Felipe esconde sus ojos chinos detrás de unas gafas ojos chingos impresos. Los ojos chinos son de gran utilidad a la hora de mirar al sol ya que no existen gafas de ojos chingos graduadas. Al igual que los ojos chinos, las gafas de ojos chingos no transmiten emociones, por lo que Felipe está pensando en pasar por la óptica y encargar unas gafas de ojos saltones con muelles para miopes faltos de expresividad.
Lejos del chiste fácil y de mal gusto, la reacción química de la dieta bananera y la radiación solar estival han tintado de amarillo la piel de Felipe, dándole un aspecto peculiar aunque, en cierto modo, más coherente. Felipe nunca acaba de fiarse de esta coloración y teme que algún día sea su hígado el que decida pasarle factura por tantos años de sobreexplotación inundándole de azufre.

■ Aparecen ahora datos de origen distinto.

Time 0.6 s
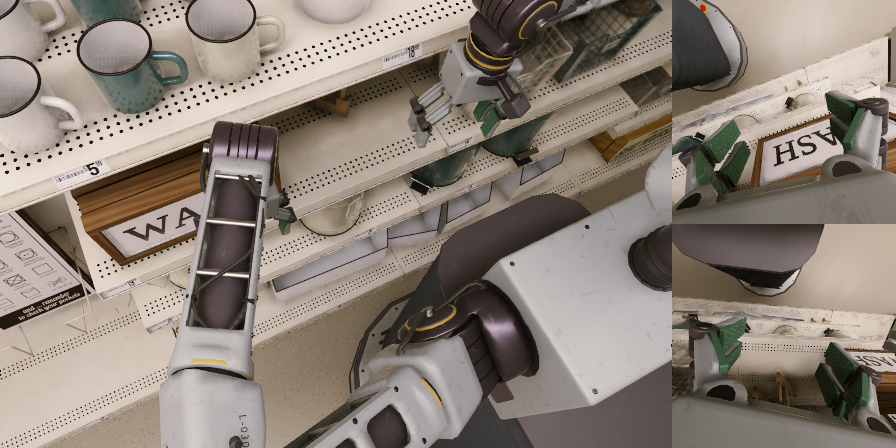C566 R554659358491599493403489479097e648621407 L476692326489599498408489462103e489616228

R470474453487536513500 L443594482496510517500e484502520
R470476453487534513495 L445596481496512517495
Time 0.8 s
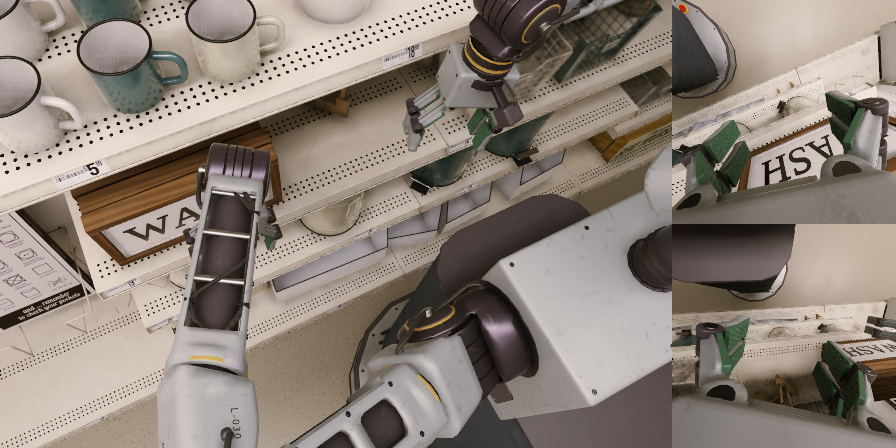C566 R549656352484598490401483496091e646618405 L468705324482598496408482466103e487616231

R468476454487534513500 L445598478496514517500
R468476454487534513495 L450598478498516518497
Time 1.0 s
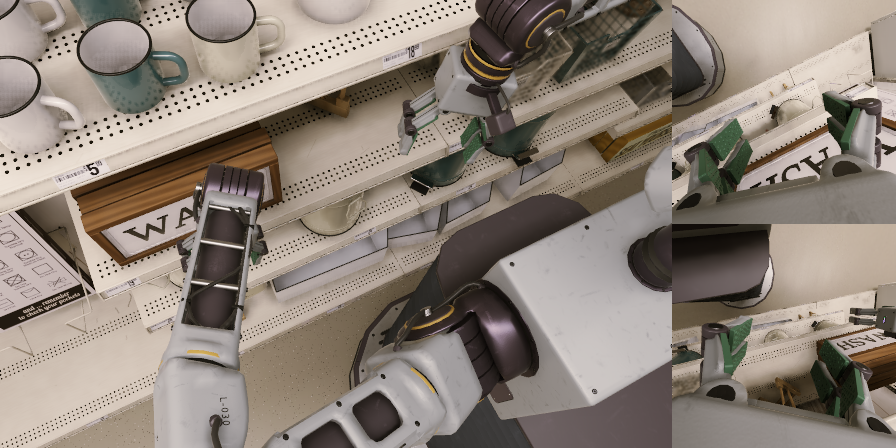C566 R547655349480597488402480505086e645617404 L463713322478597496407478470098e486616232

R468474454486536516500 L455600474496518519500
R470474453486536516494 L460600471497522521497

Cuando dos personas de ojos chinos se miran no saben si se están desafiando, si están tristes o deseosos. El acercamiento es inevitable y la respuesta sólo llega en forma de olor cuando la nariz está pegada al cuello del interlocutor. No dejan de mirarse pero son las manos las que hacen guiños, los dientes bizquean y la lengua se pone en blanco.
En un momento como este, sería conveniente llevar un parche para no perder de vista los elementos periféricos de la escena y poder recordarla cuando la mujer de ojos chinos ya esté lejos, en Yakutia, y Felipe vuelva a la estación donde el transiberiano no tiene parada.